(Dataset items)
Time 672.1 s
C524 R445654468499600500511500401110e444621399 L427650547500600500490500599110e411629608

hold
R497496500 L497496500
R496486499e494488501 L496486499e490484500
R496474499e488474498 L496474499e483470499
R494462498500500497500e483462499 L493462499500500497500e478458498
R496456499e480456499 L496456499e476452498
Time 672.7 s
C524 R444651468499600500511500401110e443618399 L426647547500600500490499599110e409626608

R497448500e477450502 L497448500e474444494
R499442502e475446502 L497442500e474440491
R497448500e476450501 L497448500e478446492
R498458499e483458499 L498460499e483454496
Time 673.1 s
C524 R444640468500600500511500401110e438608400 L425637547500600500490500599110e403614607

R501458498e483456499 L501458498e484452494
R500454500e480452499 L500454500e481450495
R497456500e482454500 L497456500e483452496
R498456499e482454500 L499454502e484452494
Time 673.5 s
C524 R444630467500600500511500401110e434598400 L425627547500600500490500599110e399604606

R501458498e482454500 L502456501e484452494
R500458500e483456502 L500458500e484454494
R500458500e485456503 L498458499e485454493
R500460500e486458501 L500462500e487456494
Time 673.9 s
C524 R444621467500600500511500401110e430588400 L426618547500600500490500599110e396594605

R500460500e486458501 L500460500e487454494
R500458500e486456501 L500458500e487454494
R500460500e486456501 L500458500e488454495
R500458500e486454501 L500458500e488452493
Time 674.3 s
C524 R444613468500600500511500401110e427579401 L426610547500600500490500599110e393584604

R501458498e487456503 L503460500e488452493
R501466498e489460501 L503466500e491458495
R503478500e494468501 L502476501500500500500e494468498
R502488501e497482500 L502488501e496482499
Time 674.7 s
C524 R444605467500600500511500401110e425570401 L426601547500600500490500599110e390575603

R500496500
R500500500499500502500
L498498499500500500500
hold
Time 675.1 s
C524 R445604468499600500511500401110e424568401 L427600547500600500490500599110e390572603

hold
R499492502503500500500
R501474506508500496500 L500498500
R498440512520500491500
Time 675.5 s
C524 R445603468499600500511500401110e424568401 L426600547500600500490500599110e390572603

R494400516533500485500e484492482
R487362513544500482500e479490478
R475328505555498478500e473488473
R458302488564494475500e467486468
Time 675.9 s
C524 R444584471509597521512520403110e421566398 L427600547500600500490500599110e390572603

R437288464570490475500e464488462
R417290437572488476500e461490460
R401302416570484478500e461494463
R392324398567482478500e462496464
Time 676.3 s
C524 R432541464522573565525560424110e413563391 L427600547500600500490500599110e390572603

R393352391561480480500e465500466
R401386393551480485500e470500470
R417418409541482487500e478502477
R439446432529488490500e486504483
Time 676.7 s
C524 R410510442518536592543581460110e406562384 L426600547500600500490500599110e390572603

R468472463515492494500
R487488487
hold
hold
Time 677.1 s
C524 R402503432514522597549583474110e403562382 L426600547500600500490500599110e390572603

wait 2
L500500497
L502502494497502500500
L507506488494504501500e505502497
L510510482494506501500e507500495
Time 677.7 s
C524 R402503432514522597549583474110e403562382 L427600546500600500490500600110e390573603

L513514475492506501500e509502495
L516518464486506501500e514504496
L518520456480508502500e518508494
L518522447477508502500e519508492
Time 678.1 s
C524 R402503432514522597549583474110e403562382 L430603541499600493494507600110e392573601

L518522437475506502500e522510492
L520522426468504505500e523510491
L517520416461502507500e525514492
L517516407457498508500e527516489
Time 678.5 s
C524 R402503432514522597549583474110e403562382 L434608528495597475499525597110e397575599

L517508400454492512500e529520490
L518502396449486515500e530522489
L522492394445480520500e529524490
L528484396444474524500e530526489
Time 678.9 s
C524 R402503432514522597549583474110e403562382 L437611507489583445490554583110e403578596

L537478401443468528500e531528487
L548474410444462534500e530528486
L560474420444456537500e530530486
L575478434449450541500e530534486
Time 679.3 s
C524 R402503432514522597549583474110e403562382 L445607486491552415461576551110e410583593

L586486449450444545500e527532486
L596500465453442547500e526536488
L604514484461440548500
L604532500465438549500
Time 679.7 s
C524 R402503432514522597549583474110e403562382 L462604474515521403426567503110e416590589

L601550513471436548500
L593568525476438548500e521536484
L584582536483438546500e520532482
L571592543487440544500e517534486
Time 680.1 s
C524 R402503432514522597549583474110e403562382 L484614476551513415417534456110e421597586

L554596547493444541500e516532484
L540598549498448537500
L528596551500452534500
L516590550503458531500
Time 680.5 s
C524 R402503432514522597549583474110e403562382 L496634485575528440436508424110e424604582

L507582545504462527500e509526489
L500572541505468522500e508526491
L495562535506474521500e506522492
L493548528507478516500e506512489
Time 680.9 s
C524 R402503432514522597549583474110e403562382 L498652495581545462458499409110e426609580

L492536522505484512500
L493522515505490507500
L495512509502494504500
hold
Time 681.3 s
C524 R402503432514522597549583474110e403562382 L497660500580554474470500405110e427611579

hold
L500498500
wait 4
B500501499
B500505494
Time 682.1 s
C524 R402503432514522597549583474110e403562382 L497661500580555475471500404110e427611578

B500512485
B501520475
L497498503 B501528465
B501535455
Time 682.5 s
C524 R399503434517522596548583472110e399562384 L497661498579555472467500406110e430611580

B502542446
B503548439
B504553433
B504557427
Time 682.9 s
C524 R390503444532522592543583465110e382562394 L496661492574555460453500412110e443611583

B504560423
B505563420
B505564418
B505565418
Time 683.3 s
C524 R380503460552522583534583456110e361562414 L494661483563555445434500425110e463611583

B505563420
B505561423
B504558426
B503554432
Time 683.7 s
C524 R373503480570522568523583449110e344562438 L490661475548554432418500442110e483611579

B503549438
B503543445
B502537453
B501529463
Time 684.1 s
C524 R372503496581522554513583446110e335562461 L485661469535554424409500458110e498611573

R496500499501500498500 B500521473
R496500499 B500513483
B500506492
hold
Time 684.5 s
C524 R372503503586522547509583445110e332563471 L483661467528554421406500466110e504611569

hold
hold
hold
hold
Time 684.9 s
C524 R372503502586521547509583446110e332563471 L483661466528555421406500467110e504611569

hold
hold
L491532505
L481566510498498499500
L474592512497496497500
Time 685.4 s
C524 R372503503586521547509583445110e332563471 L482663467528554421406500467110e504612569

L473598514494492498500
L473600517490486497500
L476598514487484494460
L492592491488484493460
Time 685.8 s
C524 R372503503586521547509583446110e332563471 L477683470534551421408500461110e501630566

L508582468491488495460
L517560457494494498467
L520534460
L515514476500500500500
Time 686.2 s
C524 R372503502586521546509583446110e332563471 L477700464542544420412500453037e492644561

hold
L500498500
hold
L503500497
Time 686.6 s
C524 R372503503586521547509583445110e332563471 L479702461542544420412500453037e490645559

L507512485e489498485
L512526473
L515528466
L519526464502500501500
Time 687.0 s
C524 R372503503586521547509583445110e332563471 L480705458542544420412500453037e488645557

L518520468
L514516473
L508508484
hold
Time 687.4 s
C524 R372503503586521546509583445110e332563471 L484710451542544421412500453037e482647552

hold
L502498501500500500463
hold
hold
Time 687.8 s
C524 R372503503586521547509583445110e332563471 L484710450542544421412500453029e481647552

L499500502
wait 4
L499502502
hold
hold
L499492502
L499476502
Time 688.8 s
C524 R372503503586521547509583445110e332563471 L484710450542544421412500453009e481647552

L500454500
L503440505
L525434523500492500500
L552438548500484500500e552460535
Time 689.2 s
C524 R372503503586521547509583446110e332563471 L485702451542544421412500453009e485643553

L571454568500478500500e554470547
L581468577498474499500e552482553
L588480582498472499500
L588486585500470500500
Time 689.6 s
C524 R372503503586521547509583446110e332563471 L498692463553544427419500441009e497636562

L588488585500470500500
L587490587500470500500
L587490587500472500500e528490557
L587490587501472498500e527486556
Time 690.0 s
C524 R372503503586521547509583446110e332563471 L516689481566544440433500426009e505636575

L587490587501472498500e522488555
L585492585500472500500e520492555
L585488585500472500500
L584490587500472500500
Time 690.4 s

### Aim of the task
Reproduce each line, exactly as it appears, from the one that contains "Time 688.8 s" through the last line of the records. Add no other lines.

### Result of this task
Time 688.8 s
C524 R372503503586521547509583445110e332563471 L484710450542544421412500453009e481647552

L500454500
L503440505
L525434523500492500500
L552438548500484500500e552460535
Time 689.2 s
C524 R372503503586521547509583446110e332563471 L485702451542544421412500453009e485643553

L571454568500478500500e554470547
L581468577498474499500e552482553
L588480582498472499500
L588486585500470500500
Time 689.6 s
C524 R372503503586521547509583446110e332563471 L498692463553544427419500441009e497636562

L588488585500470500500
L587490587500470500500
L587490587500472500500e528490557
L587490587501472498500e527486556
Time 690.0 s
C524 R372503503586521547509583446110e332563471 L516689481566544440433500426009e505636575

L587490587501472498500e522488555
L585492585500472500500e520492555
L585488585500472500500
L584490587500472500500
Time 690.4 s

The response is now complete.